Simon se preguntó si Anthony vería algo en él que nadie más veía. Se conocían desde hacía mucho tiempo. ¿Podría Anthony adivinar algo de lo que escondía en los más oscuros rincones de su alma? ¿La angustia y la furia que tanto intentaba esconder?

Y si lo hacía, ¿era por eso que estaba tan preocupado por su hermana?

– Te doy mi palabra -dijo-, que haré todo lo que esté a mi alcance para que Daphne esté segura y feliz.

Anthony asintió brevemente.

– Más te vale -se separó de la mesa y se dirigió hacia la puerta-. Porque si no, esta vez nadie podrá salvarte.

Se marchó.

Simon hizo una mueca y se hundió en la butaca. ¿Desde cuándo su vida era tan complicada? ¿Desde cuándo los amigos eran enemigos y los flirteos se convertían en lujuria?

¿Y qué iba a hacer con Daphne? No quería hacerle daño; en realidad, no podía soportar hacerle daño y, a pesar de todo, estaba destinado a hacérselo casándose con ella. La deseaba, suspiraba por el día que pudiera tenerla debajo de su cuerpo y pudiera penetrarla lentamente hasta que ella gritara su nombre…

Se estremeció. Esos pensamientos no podían ser buenos para la salud.

– ¿Señor?

Jeffries otra vez. Simon estaba demasiado cansado para levantar la mirada, así que se limitó a hacer un gesto con la mano.

– Quizás le gustaría retirarse a su dormitorio, señor.

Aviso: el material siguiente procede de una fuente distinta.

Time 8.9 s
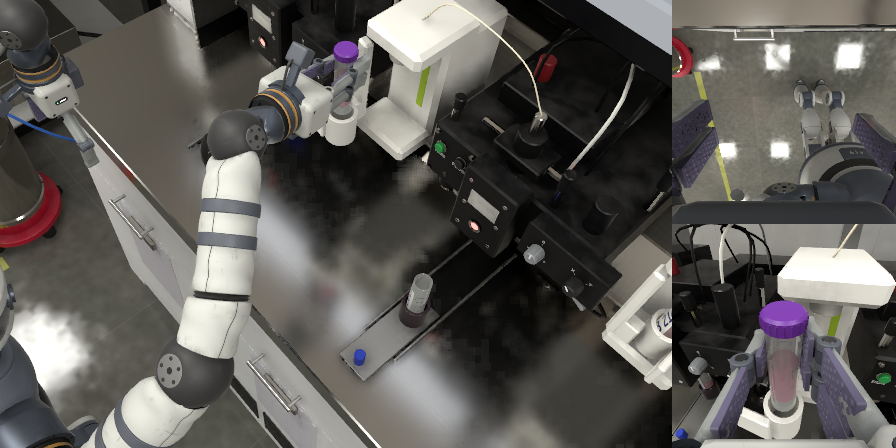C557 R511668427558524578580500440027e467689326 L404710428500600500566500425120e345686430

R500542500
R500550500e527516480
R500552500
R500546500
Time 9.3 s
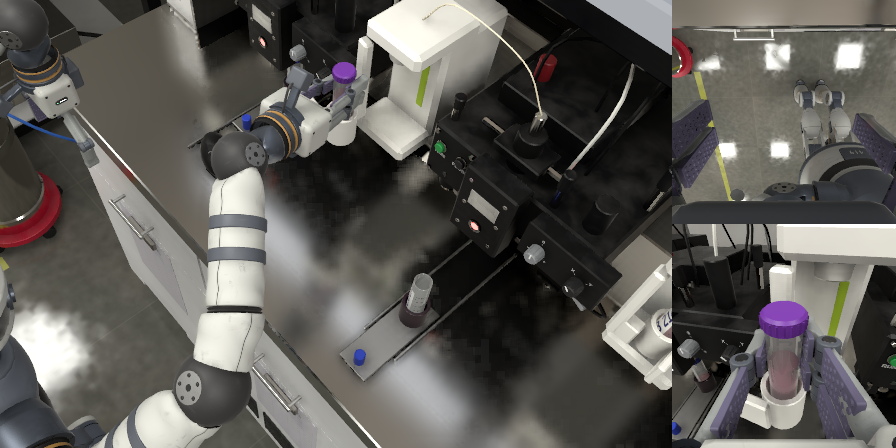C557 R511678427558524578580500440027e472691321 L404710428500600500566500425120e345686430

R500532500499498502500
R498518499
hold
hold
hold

Simon miró el reloj, pero sólo porque no tenía que mover la cabeza para hacerlo. Apenas eran las siete de la tarde. Todavía era temprano para acostarse.

– Es temprano -dijo.

– Sí -dijo el mayordomo-, pero pensaba que quizá querría descansar.

Simon cerró los ojos. Jeffries tenía razón. A lo mejor, lo que necesitaba era descansar en su colchón de plumas y sábanas de hilo. Podría irse a su habitación donde seguramente pasaría una noche sin ver a ningún Bridgerton.

En su estado, podría dormir varios días seguidos.